We have here a system that does necessarily deliver economic benefits for the people of Staffordshire, and it certainly does not help address the ecological issues raised by the hon. Members for Stafford, for Stone and for Lichfield, nor does it provide any great comfort that the northern powerhouse and the midlands engine will be properly connected.
The hon. Member for Lichfield stole most of the things I wanted to say, and he made the point that this is meant to be about connectivity but it really is not. Connectivity does not mean having to traipse across London to make a change, and it does not mean having to change stations outside Birmingham—and Birmingham Curzon Street to Birmingham New Street is quite a long walk for those carrying a bag or if there are a lot of people in the town centre that day.
The system does not address the east-west connectivity of Stoke-on-Trent, which is a greater issue. It does not look at the route that goes from north Wales all the way through the Derby. It does not seek to change the single-carriage railway we currently have that is often over-subscribed. It does not seek to deal with the fact that parts of the M6 are still not in the managed motorways system, so we drive north on the M6 and hit junction 13 and all of a sudden we drop down to three lanes and the traffic is a bit gnarly and not particularly flowing well, and then we reach junction 17 and all is fine again. That is part of the connectivity that we need.
The system certainly does not recognise the fact that junction 15 of the M6 is one of the worst junctions to navigate of all time. I have sometimes had to wait longer there to get on to the M6 than it has taken me to
get to Birmingham once on the M6, simply because of the way that junction works. So if we are talking about connectivity and there being a need for greater integration of transport provision, we must look at that as well as looking at high-speed rail.

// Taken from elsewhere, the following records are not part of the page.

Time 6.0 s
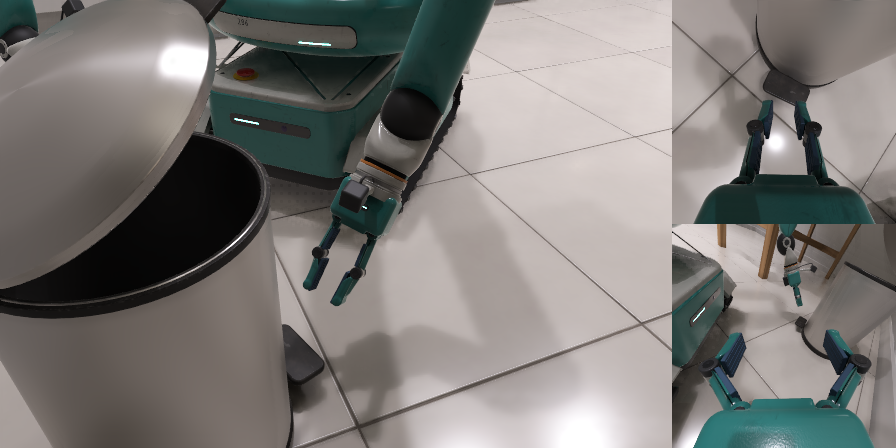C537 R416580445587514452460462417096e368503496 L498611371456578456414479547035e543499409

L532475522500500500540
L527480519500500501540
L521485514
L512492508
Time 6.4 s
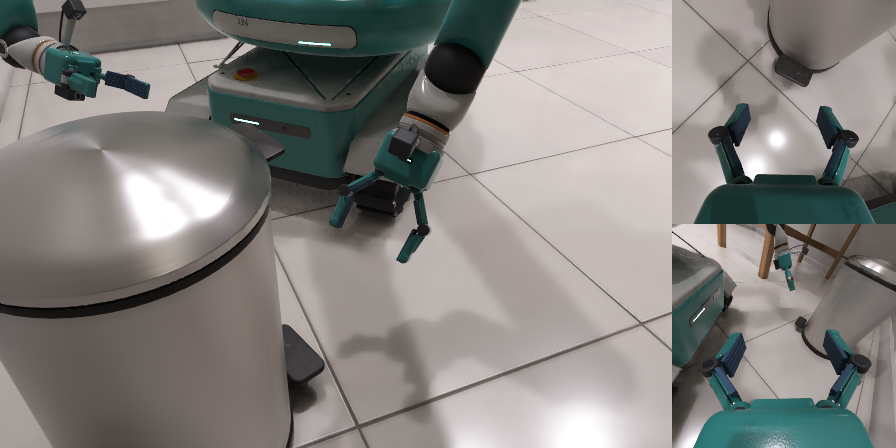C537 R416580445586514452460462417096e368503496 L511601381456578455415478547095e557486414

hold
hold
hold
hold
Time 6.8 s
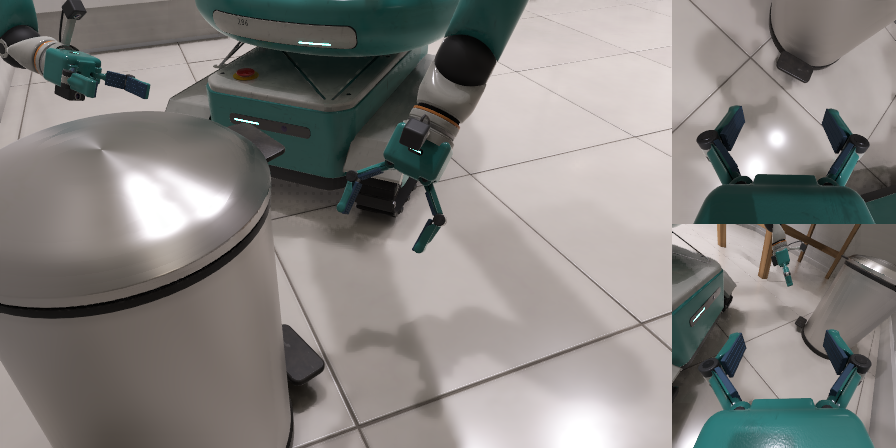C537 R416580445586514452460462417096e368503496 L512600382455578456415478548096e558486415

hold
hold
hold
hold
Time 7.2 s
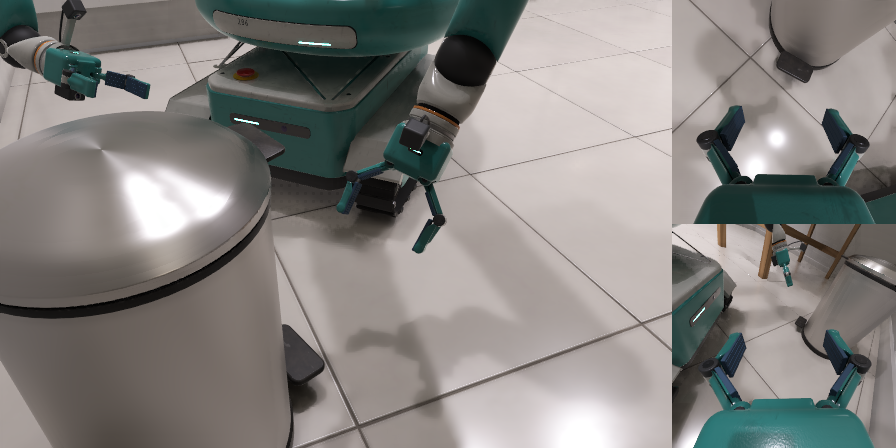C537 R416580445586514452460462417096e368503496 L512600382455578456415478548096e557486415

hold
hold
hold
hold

The Secretary of State is not in his place at present, but the new Minister is and I welcome her to her role. Can we get some clear and categorical commitments that the existing Virgin service that we have from Stoke-on-Trent will not be diminished? Every time we ask that question, we get a slightly different answer; we get some sort of, “Yes, but, maybe, if,” but those terms do not fill us with confidence that any options that come out of the Crewe hub will not lead to a reduction overall in rail service from Stoke-on-Trent. If we include journeys from the constituency of the hon. Member for Stafford, we find that 5 million rail journeys are conducted out of Staffordshire every year. That is a large number of people, and they deserve to know what the future of their rail service will look like.
I would be grateful to the Minister if she gave greater consideration to ensuring that trains going north go past Macclesfield. There is a genuine economic boom to be harnessed in north Staffordshire and south Cheshire if we can have a proper high-speed rail link to Manchester and Manchester airport. That is a proposal that the local chambers of commerce have been putting together. I would welcome any words from her or her colleagues in the Department for Transport about the managed motorways system on the M6. We need to take a holistic approach if we are to make north Staffordshire and south Cheshire a good place to do business, deliver economic regeneration and, most importantly for my constituents, provide the rail service that they need. I support the principle of the Bill, but I cannot support its content, and if there is a Division on it, I am afraid that I will not offer my support to the Government this evening.